Obviously, we are talking about a very rich dataset which can be analysed in a multitude of ways. One of those ways is through graph analytics; but how can one construct a graph of companies using these data?

Constructing Company Graphs

One of the requirements that companies need to satisfy when registering with CompanyHouse is submitting the full list of their board of directors. Since directors can participate in more than one companies, it makes sense to link companies based on whether they share the same directors. And there you have it: a graph is born.

Our objective was simple:

  • get access to the data;
  • construct a graph out of it, and;
  • apply a number of different graph analytics to see whether we could extract additional insights from the graph structure.

At the moment, the full CompanyHouse database contains more than ~10.5 million companies (nodes), more than ~11.5m directors (nodes) linked between them with closely ~20m edges. Rather than build the whole graph straight away we began with a small POC project, intended to simply investigate how easy it would be to generate such graphs when focussing on a single company as a starting point, and whether they would be meaningful at all. As one would expect, neo4j naturally lends itself to this kind of analysis.

Using the CompanyHouse API

To use the CompanyHouse API you will need to generate access credentials. These are generally composed of a username and password but in this case one only needs a username. Specifically, though this is not listed in the CompanyHouse documentation, requests made using the Python requests library cannot omit the the password section but need to replace it with an empty character as shown below:

username = 'xxxxxxxxxxxxxxxxxxxxxxxxxxxxxxxxxxxxxxxx'
password = ''
response = requests.get(url=call, auth=HTTPBasicAuth(username, password))

The package

Constructing a neighbourhood using Breadth First Search.

Constructing a neighbourhood using Breadth First Search.

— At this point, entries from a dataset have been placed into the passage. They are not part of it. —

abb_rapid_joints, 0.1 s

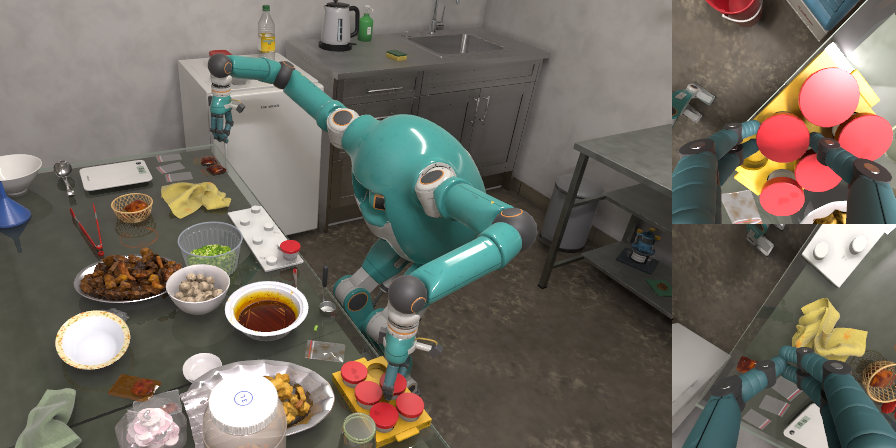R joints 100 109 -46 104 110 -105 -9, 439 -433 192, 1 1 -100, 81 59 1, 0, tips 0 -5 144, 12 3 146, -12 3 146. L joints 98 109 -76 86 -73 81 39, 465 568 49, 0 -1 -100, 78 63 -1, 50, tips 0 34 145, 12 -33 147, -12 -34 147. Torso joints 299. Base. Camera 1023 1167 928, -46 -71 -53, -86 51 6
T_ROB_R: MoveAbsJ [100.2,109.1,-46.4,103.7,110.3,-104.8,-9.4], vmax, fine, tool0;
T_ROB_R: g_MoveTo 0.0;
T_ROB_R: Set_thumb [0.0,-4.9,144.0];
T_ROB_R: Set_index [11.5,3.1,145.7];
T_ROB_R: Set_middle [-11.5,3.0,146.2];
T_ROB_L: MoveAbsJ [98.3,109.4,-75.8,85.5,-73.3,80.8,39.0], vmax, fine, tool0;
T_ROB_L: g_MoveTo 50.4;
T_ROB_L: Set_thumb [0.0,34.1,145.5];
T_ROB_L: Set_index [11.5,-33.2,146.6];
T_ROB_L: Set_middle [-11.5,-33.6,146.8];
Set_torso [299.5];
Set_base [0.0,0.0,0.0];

You can find the package for the POC described in this article, on our open git repo here. The package interacts with the CompanyHouse database through its dedicated API and what it does is very simple. Being a RESTful service, each record (company, director) of information is assigned a globally unique URI (simply put, a company/director id), and the operations available on each resource are directly mapped to HTTP verbs. Data can, therefore, be easily consumed by issuing simple GET requests on the required resource URI. Thus, the code takes as input a company id and issues such a request with the objective of collecting the list of directors for that company (along with other company attributes). In turn, similar GET requests are issued for each and every one of the returned directors for which a corresponding list of companies is returned. This process is iterated for as many cycles as the user wants, effectively performing a BFS around the input company (source) and collecting data to create that company's neighbourhood of connections. Specifically, the process goes through the followings steps:

  1. Get the information for a company A.
  2. Create a company node for that company.
  3. Get all the officers associated with company A.
  4. For each officer get the list of companies (N) they currently have active roles at.
  5. Create a company's 1-hop neighbourhood by concatenating all Ns collected for each officer in company A, having filtered out duplicates as well as company A itself if found. Lets call this set: M
  6. For every company in M repeat steps 1 to 6.
  7. End data collection if:
    1. Maximum number of hops has been reached.
    2. No more new neighbouring companies can be found.

Note that duplicates may appear both in the list of directors or the list of companies connected. This is effectively a loop in our search. As this is not a large scale application, I am resolving this issue by maintaining an in-memory list of the traversed companies/directors. However, as I will explain later, this turned out to be inadequate as far as directors are concerned.

The Package Modules

The package contains 3 modules: module_company.py, module_officer.py and module_neo4j.py the latter being the most interesting amongst them. The company module is where the company profile is saved, while it also includes the routine for collecting a company's active officers (directors). The officer module is where the officer profile is saved while it also includes a routine for collecting an officer's active participation in other companies

The neo4j module is responsible for instantiating nodes and relationships between them as well as loading everything into Neo4j. It’s worth noting that the first time this code is run you will need to uncomment the code under CREATE UNIQUENESS CONSTRAINTS which needs to only be executed once.

graph.schema.create_uniqueness_constraint("Officer", "id")
graph.schema.create_uniqueness_constraint('Company', 'id')

This is a py2neo driver issue that hasn’t been addressed yet and thus needs to be dealt with manually.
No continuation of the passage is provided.